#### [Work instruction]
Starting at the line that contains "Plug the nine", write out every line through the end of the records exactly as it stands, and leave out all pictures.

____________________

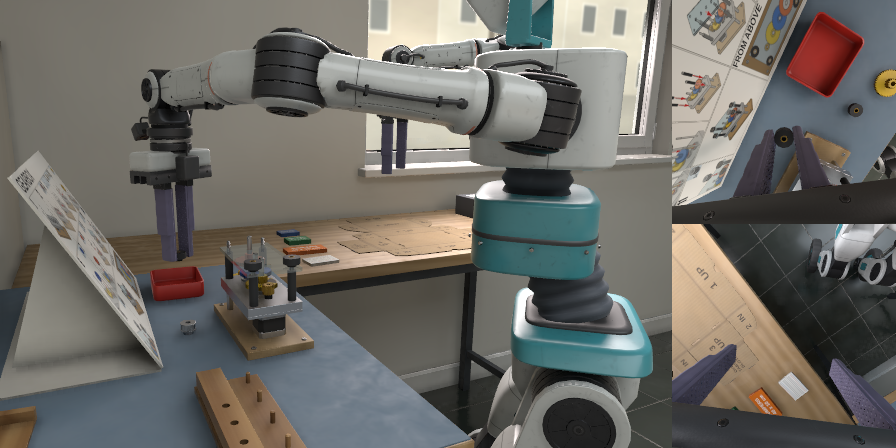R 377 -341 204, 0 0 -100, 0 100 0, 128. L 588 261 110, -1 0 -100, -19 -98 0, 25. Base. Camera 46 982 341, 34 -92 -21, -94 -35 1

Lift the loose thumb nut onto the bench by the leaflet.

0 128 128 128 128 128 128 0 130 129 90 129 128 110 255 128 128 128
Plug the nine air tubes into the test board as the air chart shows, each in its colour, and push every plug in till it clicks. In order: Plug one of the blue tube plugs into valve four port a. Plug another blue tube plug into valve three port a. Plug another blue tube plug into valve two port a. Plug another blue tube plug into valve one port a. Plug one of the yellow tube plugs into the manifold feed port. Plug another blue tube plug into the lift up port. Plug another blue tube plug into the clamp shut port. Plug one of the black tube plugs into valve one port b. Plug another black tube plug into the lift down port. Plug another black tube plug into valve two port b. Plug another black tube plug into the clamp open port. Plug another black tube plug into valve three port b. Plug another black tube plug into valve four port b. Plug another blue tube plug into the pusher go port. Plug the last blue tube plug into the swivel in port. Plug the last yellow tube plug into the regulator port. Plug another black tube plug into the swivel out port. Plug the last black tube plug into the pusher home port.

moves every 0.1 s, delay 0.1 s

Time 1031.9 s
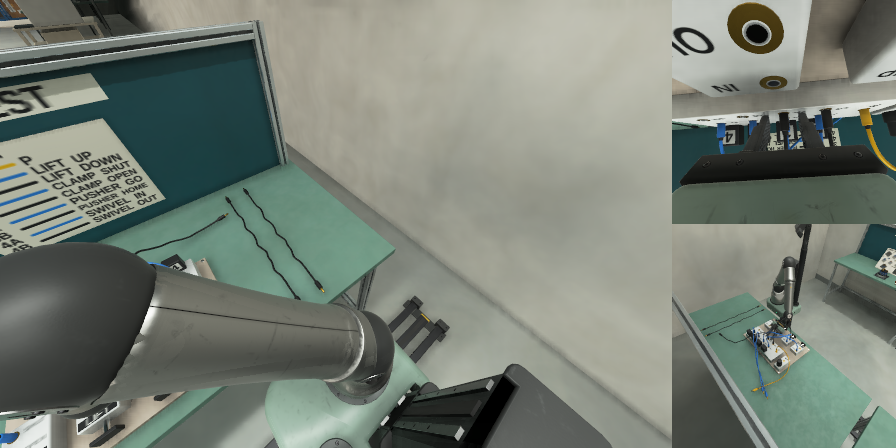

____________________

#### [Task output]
Plug the nine air tubes into the test board as the air chart shows, each in its colour, and push every plug in till it clicks. In order: Plug one of the blue tube plugs into valve four port a. Plug another blue tube plug into valve three port a. Plug another blue tube plug into valve two port a. Plug another blue tube plug into valve one port a. Plug one of the yellow tube plugs into the manifold feed port. Plug another blue tube plug into the lift up port. Plug another blue tube plug into the clamp shut port. Plug one of the black tube plugs into valve one port b. Plug another black tube plug into the lift down port. Plug another black tube plug into valve two port b. Plug another black tube plug into the clamp open port. Plug another black tube plug into valve three port b. Plug another black tube plug into valve four port b. Plug another blue tube plug into the pusher go port. Plug the last blue tube plug into the swivel in port. Plug the last yellow tube plug into the regulator port. Plug another black tube plug into the swivel out port. Plug the last black tube plug into the pusher home port.

moves every 0.1 s, delay 0.1 s

Time 1031.9 s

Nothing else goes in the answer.